4/10
Matt Davis!?!?
6 June 2011
Warning: Spoilers
Let me ask you a question. If you had James Spader, Aidan Quinn and Peter Coyote in your cast, would you make Matt Davis the star of your film? How is that supposed to work? How is a young actor virtually no one has ever heard of like Davis supposed to avoid getting blown off the screen every time he's in a scene with one of those veteran performers? It's like trying to build a house where three sides are made of brick and one side is made of straw. You can't blame Davis for that. He didn't give himself the part. These filmmakers had the money/connections/Columbian nose candy to get Spader, Quinn and Coyote in their motion picture, but then the best they could get for the most important role in the whole shebang is Matt Davis? What, was Urkel from "Family Matters" unavailable? How about Screech from "Saved by the Bell"? Did Adrian Zmed not return any phone calls? Shadow Of Fear certainly has other problems, but this thing never had a chance to be any good due to such an inexplicable imbalance in experience and star power.
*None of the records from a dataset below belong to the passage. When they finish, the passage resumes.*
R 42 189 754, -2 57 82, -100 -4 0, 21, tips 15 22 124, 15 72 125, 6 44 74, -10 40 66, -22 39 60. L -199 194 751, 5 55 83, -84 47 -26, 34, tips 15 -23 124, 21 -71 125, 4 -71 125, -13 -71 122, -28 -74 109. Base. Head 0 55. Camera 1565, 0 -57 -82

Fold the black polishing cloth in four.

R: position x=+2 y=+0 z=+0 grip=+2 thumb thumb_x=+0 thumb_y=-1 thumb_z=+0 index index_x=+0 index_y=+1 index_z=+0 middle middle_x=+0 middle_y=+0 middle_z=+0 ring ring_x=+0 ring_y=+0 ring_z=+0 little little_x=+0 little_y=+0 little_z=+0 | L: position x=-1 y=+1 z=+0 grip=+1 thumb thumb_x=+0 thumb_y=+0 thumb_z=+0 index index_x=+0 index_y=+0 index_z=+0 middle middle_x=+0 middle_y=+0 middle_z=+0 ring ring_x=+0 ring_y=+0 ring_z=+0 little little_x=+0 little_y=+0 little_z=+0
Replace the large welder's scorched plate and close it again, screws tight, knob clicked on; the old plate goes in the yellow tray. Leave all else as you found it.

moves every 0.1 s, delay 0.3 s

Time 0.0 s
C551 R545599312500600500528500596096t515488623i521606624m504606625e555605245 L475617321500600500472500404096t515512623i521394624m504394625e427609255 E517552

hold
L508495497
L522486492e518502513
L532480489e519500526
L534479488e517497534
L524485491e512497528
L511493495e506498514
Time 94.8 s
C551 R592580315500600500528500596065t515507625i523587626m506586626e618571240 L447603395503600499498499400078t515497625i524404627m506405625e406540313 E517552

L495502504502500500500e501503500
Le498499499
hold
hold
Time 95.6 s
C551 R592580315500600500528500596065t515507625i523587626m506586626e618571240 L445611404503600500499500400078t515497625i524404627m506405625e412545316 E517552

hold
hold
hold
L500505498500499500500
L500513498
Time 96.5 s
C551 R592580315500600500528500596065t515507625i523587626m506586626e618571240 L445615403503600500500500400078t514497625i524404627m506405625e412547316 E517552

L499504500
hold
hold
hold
Harrison French (Matt Davis) is a young businessman who just lost a big deal. Driving home in the rain he hits and kills a guy, whom he drags into the woods and tries to forget about. Two fairly unbelievable coincidences prevent that from happening. One, it turns out the guy Harrison killed robbed a bank that very morning. Two, it seems the guy was also the brother of Harrison's erratic wife (Robin Tunney). Desperate for help, Harrison turns to the enigmatic William Ashbury (James Spader), who promises to help Harrison avoid the dogged pursuit of Detective Scofield (Aidan Quinn). But it turns out Ashbury has some very unusual ideas of what constitutes "help". Throw in the disapproving father of Harrison's wife (Peter Coyote) and a sister-in-law (Lacey Chabert) who wants to jump Harrison's bones, and that's Shadow Of Fear.
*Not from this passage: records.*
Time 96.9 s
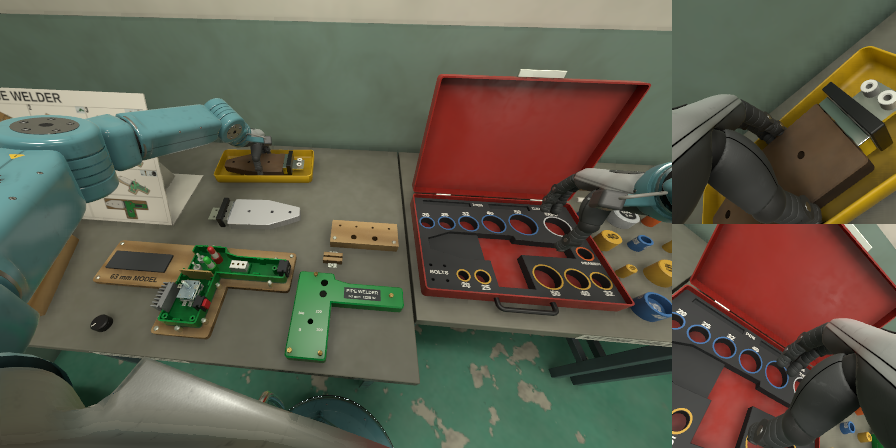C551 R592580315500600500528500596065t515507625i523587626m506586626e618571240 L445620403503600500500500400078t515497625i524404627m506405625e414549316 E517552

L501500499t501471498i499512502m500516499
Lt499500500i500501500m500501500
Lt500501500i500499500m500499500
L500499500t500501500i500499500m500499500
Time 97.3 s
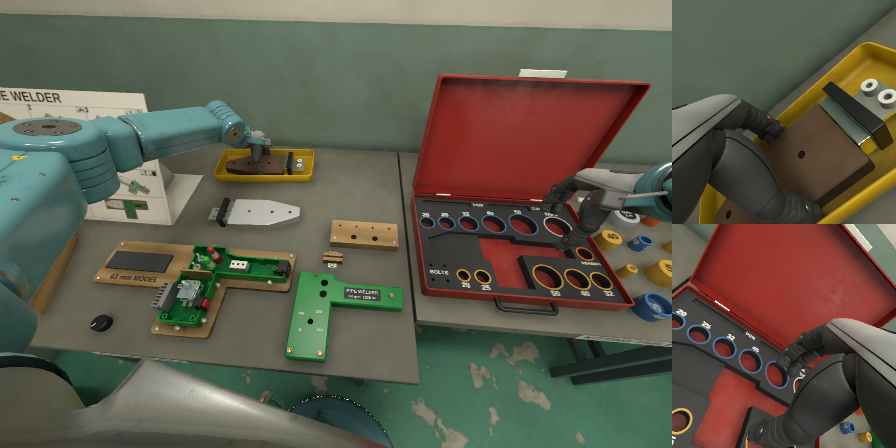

I can't say Matt Davis does an awful job in this movie because Harrison French is such a worthless character that all but the best would be hamstrung in their performance. Harrison has no discernible personality and before the audience sees enough of him to ever know that, he's introduced first as a loser in his career and then as the sort of bastard who will negligently murder somebody and cover it up to protect himself. And he's the HERO of this affair.
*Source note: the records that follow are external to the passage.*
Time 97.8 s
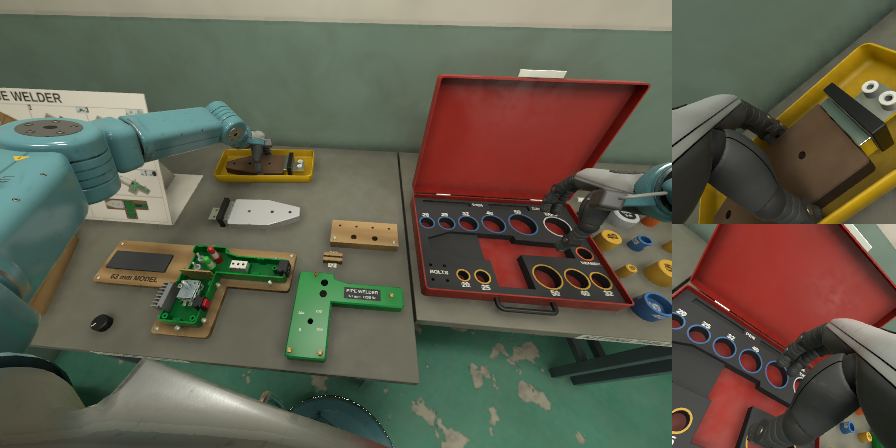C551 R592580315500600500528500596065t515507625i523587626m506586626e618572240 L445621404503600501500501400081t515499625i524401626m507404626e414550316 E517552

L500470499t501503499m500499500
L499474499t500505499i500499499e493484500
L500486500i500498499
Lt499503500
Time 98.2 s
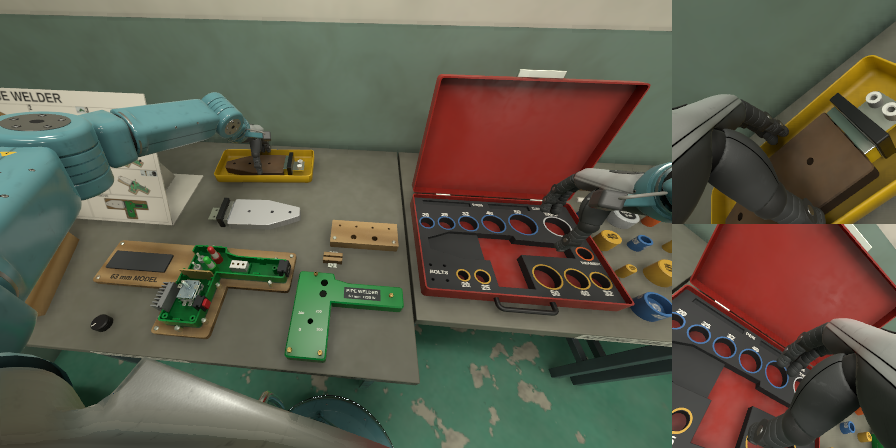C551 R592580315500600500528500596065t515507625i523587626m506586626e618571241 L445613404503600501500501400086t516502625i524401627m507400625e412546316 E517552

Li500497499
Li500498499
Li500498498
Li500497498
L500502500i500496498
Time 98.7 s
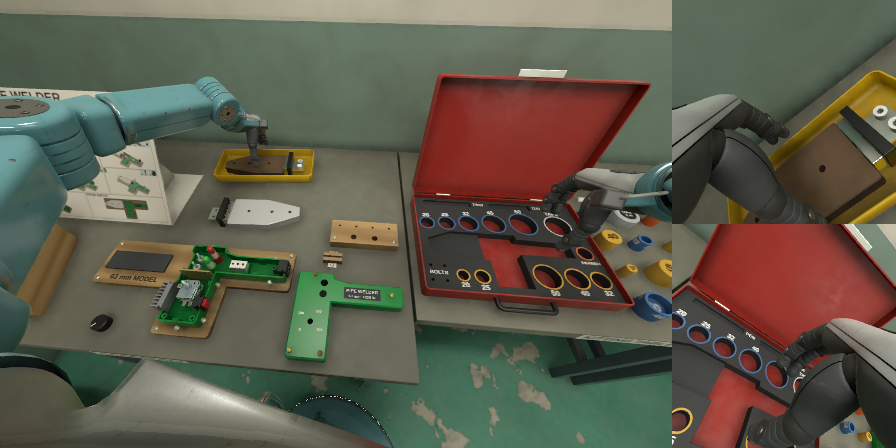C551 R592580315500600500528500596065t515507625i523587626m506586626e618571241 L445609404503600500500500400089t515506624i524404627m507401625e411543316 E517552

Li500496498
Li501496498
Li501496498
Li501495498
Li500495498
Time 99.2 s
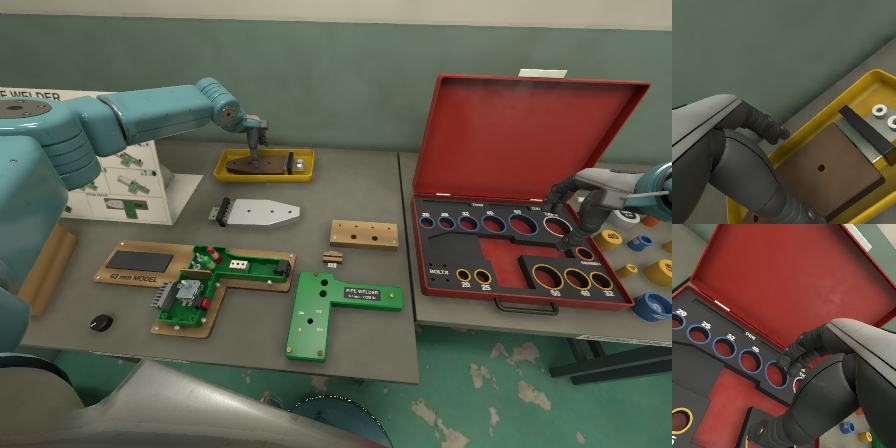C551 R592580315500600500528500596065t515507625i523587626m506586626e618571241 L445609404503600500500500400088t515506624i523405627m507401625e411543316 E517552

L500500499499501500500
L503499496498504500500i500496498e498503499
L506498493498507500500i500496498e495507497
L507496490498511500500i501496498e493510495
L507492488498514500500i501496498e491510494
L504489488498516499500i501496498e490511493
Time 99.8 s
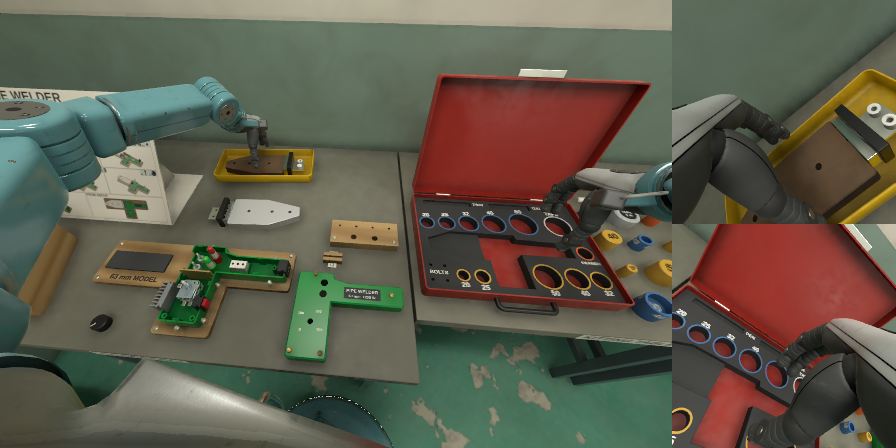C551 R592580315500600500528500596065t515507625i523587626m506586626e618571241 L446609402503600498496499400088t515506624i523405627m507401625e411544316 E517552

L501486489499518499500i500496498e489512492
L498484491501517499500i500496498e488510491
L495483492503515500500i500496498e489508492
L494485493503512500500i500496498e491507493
The only interesting thing about Shadow Of Fear is William Ashbury, both because Spader is always interesting and because the character is like the Star Trek Mirror Universe version of the hero of a Stephen J. Cannell TV show, if that makes any sense. Ashbury assists rich and powerful men in covering up their misdeeds, then punishes them by making their repeat their sins over and over until they're sick of them. Oh, and he also appears to hit on their wives and young daughters. Why he does it all and to what end is never explained or even hinted at, but there's something intriguing about a character who could very easily be a good guy instead made out to be a villain. It's also amusing to see how incredulous Ashbury is at the end to be taken down by such a nonentity as Harrison, largely because it comes off equally as Spader's incredulousness at how his talent has gone to waste in this turkey.

If Robin Tunney and Lacey Chabert had gotten naked and Davis had been replaced by someone capable of standing up to his older co-stars, Shadow Of Fear might have made an implausible but tolerable pot boiler. As it is, it's like a ship that sinks 30 seconds after its been launched from the docks.